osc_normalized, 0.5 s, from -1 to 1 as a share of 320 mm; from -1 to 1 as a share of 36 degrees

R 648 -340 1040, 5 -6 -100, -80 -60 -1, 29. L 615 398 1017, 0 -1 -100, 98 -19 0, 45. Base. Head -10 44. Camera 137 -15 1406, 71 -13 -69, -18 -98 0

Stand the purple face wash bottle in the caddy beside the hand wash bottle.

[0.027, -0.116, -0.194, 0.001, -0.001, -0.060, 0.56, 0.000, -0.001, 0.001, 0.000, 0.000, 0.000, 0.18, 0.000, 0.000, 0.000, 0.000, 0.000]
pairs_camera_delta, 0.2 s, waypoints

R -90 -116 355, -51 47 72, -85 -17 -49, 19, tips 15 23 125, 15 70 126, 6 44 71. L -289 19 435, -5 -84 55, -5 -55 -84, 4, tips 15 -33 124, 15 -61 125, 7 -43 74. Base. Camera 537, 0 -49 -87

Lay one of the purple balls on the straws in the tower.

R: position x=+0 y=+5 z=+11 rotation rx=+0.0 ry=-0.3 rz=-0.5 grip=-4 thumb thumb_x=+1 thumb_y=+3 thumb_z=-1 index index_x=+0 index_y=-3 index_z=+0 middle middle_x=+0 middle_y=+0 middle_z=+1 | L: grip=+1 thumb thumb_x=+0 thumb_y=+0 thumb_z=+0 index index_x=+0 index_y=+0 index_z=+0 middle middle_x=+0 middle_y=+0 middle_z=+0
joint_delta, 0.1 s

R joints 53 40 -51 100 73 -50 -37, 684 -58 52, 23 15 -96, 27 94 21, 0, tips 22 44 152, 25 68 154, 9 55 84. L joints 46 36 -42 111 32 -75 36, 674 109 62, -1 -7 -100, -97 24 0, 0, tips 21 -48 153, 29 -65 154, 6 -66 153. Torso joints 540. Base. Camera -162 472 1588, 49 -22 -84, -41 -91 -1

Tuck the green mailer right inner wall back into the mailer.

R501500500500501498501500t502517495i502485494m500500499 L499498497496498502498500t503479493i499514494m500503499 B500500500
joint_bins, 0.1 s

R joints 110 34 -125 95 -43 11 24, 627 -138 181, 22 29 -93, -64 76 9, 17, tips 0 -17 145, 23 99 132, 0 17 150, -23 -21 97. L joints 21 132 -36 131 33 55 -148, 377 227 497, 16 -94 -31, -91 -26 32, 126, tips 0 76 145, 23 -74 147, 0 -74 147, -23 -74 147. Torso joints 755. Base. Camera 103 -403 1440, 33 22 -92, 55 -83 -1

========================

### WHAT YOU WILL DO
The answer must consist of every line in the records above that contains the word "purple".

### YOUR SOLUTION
Stand the purple face wash bottle in the caddy beside the hand wash bottle.
Lay one of the purple balls on the straws in the tower.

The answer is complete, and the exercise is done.